The only thing i can't see much point in doing would have been paying the dubiously competent NHS dentist who barely spoke english (not just "they had an accent" it was "er, can you actually understand me and then meaningfully explain your proposed course of treatment?" levels of bad) privately to unlock white fillings etc vs just finding a better one.
Interesting to hear about the crown alternative - I'll be asking my own about them next time i'm in.
NathanielJames007@reddit
Similar to you, I had to have an endodontist fix a root canal that an NHS dentist did. Whether they did it privately or on an NHS band, it'd still have been a bodge job.
Simply put, dentists on the whole cannot perform the procedure properly. They don't have the right kit. Or knowledge/experience. Or time!
Skinny_Bob88@reddit
Reading about that dentist who's been screwed for over 100k for not doing unnecessary fillings on kids and adults was a wild read and a perfect example of what's going on these days
Be very aware of scamming dentists
Root canals are under £100 kiddos.
tutike2000@reddit
It's under 500 in most of the UK. And about 100 in Eastern Europe or Turkey
RugbyRaggs@reddit
I flew to Romania, stayed for a week, went to a private dental clinic, got a proper clean, redone root canal due to chronic infection (complicated one, now can go back for crown), and a tooth pulled.

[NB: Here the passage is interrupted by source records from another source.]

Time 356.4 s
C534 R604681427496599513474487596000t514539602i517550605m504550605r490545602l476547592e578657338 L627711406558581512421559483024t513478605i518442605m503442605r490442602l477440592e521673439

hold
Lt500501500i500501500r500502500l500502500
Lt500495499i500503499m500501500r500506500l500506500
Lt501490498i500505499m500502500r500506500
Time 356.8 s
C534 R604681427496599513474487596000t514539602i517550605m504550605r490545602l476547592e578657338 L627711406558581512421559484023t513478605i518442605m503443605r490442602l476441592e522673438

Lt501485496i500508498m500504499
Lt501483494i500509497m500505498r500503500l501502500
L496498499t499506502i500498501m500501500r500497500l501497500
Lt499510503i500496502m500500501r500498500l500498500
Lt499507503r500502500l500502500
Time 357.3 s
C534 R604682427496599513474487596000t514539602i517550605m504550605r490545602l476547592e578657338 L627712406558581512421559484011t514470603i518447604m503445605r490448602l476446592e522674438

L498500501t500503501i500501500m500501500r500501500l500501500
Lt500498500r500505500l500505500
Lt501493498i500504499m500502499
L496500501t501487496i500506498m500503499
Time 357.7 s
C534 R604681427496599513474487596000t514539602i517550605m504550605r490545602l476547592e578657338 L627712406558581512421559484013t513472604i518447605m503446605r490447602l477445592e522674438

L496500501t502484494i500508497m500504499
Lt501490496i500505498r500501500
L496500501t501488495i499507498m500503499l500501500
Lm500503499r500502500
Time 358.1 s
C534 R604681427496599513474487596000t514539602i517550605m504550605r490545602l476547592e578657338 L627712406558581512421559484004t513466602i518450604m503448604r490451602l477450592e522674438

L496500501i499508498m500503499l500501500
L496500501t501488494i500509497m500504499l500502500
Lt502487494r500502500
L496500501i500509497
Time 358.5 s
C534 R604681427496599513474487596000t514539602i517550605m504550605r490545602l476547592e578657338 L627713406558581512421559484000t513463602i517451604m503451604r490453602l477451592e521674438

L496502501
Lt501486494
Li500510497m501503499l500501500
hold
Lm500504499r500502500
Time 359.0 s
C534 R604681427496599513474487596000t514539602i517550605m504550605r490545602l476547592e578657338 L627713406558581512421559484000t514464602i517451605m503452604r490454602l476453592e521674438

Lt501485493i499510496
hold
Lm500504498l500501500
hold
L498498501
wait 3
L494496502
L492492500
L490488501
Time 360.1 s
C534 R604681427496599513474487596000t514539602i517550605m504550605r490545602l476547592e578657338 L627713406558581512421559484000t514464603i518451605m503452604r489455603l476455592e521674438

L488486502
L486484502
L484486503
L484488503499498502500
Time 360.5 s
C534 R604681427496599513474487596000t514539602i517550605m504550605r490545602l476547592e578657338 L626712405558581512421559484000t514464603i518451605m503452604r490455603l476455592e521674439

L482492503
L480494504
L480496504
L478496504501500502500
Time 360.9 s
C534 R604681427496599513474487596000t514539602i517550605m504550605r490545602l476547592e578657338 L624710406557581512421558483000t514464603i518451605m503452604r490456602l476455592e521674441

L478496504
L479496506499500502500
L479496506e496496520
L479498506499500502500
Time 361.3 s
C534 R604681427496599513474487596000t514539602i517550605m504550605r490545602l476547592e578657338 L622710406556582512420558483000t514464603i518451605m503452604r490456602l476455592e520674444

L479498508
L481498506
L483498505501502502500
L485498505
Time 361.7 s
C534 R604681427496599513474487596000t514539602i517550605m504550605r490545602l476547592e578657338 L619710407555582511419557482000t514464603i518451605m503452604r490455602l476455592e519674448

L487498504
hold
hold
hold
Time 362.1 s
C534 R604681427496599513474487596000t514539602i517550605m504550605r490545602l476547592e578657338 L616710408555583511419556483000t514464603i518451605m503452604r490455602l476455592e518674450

All got quite a lot less than you're looking at.
If you want to know where, message me (don't want it to seem like I'm advertising on public forum etc).
I do have a friend out there, so had another reason to visit. Just made sense.
Inucroft@reddit
They're having you on
Disasterous_Dave97@reddit
Some dentists don’t like doing difficult work as they know they won’t be able to do the work properly. I know of people declined for NHS root canals but private guys have taken it on and done a good job. Private prices vary wildly. Listen to BBC radio today going on about how NHS dentists are over worked and not earning their max potential.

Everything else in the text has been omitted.